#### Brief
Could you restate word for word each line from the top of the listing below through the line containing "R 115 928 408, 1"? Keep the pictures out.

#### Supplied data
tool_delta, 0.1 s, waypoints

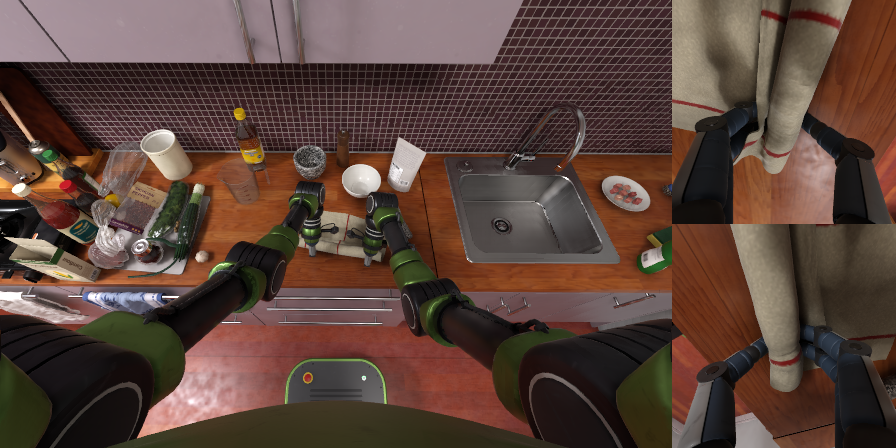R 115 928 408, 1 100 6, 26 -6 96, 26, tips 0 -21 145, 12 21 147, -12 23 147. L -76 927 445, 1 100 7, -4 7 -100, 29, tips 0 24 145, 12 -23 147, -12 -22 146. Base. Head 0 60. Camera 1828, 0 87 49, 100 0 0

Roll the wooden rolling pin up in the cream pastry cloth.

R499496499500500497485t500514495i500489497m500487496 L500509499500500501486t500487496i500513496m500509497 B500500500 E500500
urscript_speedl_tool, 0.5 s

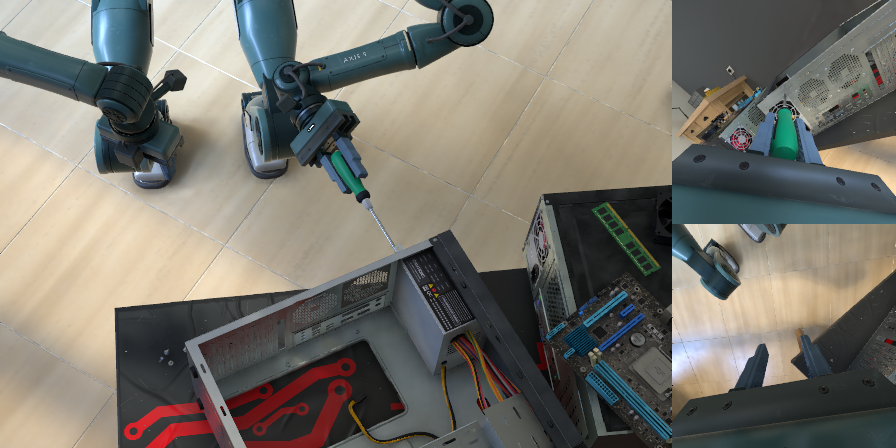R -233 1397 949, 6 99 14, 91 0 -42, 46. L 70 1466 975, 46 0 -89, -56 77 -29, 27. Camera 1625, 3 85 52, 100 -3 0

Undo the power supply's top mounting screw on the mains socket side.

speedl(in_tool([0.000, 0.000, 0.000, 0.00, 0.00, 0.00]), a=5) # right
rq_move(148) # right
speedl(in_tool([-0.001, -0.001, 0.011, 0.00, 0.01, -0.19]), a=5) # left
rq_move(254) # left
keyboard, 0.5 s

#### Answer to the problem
tool_delta, 0.1 s, waypoints

R 115 928 408, 1 100 6, 26 -6 96, 26, tips 0 -21 145, 12 21 147, -12 23 147. L -76 927 445, 1 100 7, -4 7 -100, 29, tips 0 24 145, 12 -23 147, -12 -22 146. Base. Head 0 60. Camera 1828, 0 87 49, 100 0 0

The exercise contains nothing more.